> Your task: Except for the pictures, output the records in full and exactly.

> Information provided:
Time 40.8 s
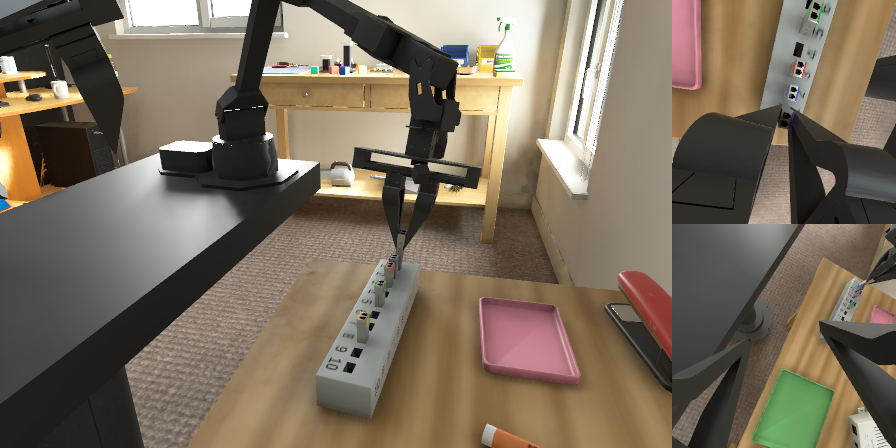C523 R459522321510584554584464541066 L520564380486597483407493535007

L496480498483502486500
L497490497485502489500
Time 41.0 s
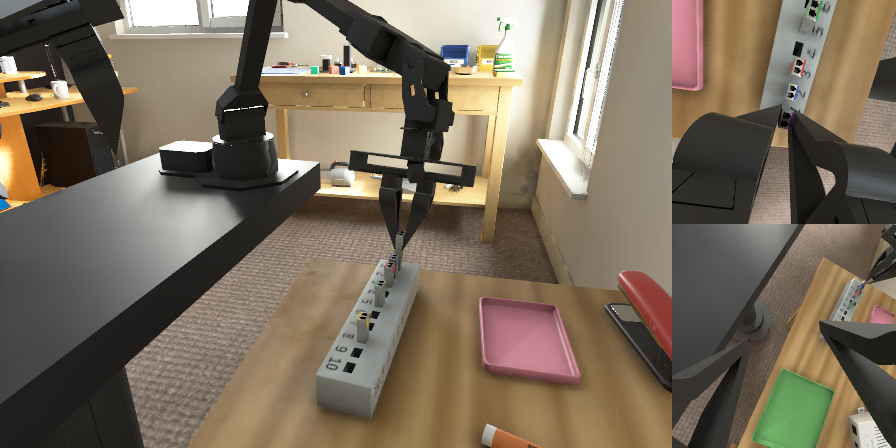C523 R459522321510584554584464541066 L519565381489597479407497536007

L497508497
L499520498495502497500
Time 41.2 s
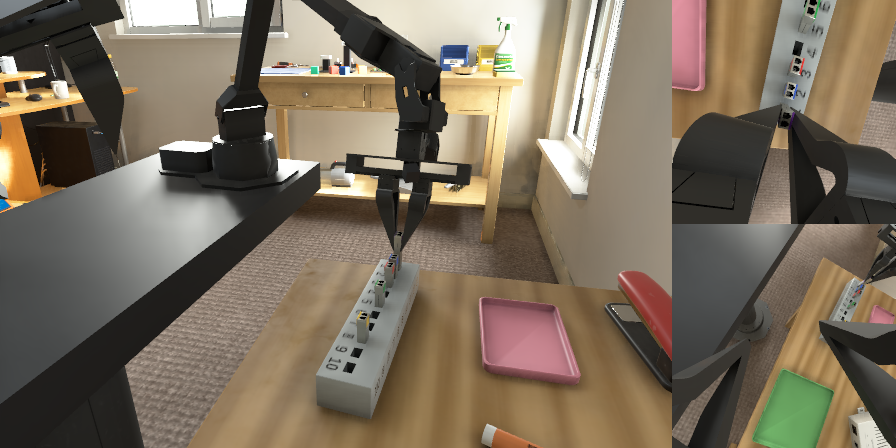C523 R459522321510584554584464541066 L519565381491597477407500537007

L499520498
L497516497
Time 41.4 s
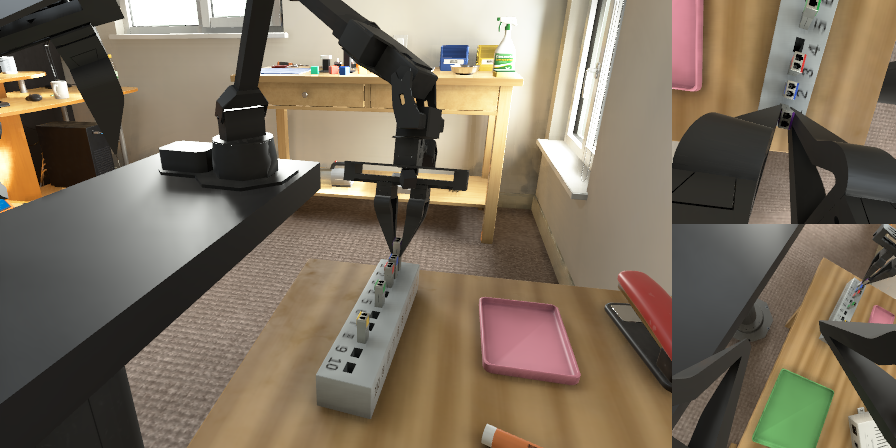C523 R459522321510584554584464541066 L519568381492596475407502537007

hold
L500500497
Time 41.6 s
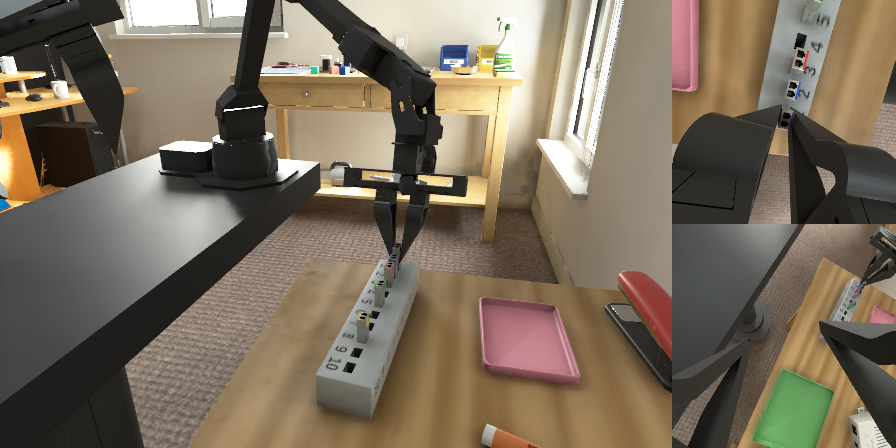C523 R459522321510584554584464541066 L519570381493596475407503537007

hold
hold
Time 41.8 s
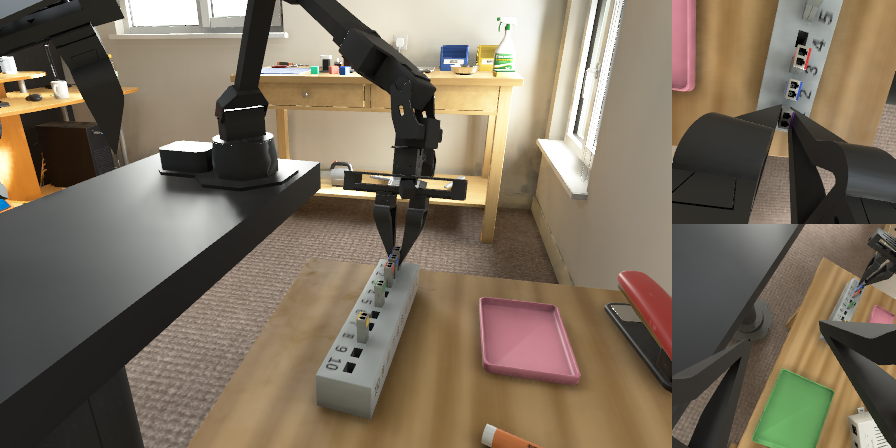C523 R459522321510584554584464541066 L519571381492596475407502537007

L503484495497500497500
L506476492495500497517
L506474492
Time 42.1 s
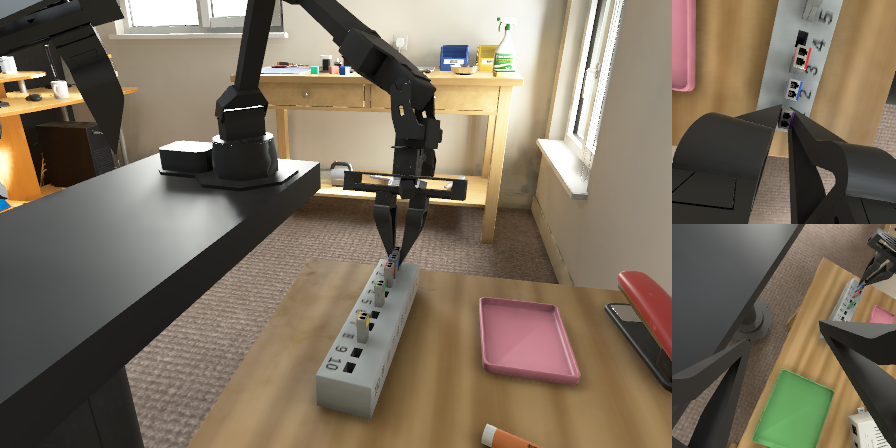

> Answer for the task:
Time 40.8 s
C523 R459522321510584554584464541066 L520564380486597483407493535007

L496480498483502486500
L497490497485502489500
Time 41.0 s
C523 R459522321510584554584464541066 L519565381489597479407497536007

L497508497
L499520498495502497500
Time 41.2 s
C523 R459522321510584554584464541066 L519565381491597477407500537007

L499520498
L497516497
Time 41.4 s
C523 R459522321510584554584464541066 L519568381492596475407502537007

hold
L500500497
Time 41.6 s
C523 R459522321510584554584464541066 L519570381493596475407503537007

hold
hold
Time 41.8 s
C523 R459522321510584554584464541066 L519571381492596475407502537007

L503484495497500497500
L506476492495500497517
L506474492
Time 42.1 s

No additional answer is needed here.